In matrix terms, this is my favourite formulation. Considering matrix expressing the remainder of $A$ (on the initial basis of $V$); if it has any nonzero diagonal entries a step of producing one linear form is taken, otherwise if the matrix is nonzero a step producing two linear forms is taken. For the step producing a single linear form, pick a nonzero diagonal entry$~d$, let $R$ be the row containing it, and $R^\top$ its column; then $\frac1dR^\top R$ is the unique symmetric matrix of rank$~1$ that coincides with the remainder of $A$ in that row and column. Subtracting that matrix will therefore clear that row and column of $A$, and decrease the rank by$~1$. Here $R$ is the matrix of a linear form $\phi$, and we have contributed a rank$~1$ bilinear form $(v,w)\mapsto\frac1d\phi(v)\phi(w)$.
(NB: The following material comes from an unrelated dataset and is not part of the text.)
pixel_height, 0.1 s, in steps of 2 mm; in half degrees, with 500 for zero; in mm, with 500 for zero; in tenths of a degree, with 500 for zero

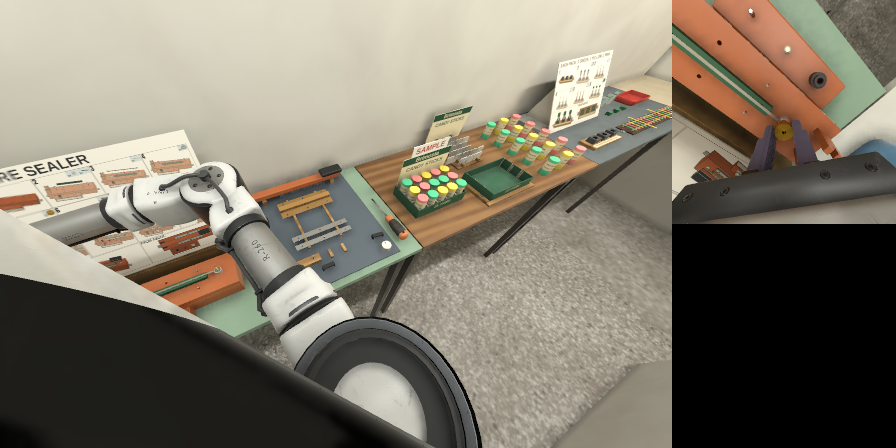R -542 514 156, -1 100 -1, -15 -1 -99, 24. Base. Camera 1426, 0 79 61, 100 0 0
The case where there are nonzero entries but only off the main diagonal is similar. Pick such an off-diagonal nonzero coefficient $c$ at position $(k,l)$ with $k<l$ (the same coefficient $c$ is at position $(l,k)$ as well), let $R_k$ and $R_l$ be their respective rows; then $\frac1c(R_l^\top R_k+R_k^\top R_l)$ is a rank $2$ matrix that coincides with the remainder of $A$ in rows and columns $k$ and $l$ (this uses that the diagonal entries at $(k,k)$ and $(l,l)$ were zero). Subtracting that matrix will therefore clear those rows and columns of $A$, and decrease the rank by$~2$. If $R_k$ and $R_l$ are matrices of linear forms $\phi,\psi$, then we have contributed a linear forms $\phi+\psi$ with coefficient $\frac1{2d}$, and $\phi-\psi$ with coefficient $-\frac1{2d}$. (The rank$~2$ bilinear form $(v,w)\mapsto\frac1{2d}(\phi+\psi)(v)(\phi+\psi)(w)-(\phi-\psi)(v)(\phi-\psi)(w)$ is the one whose matrix we subtracted.)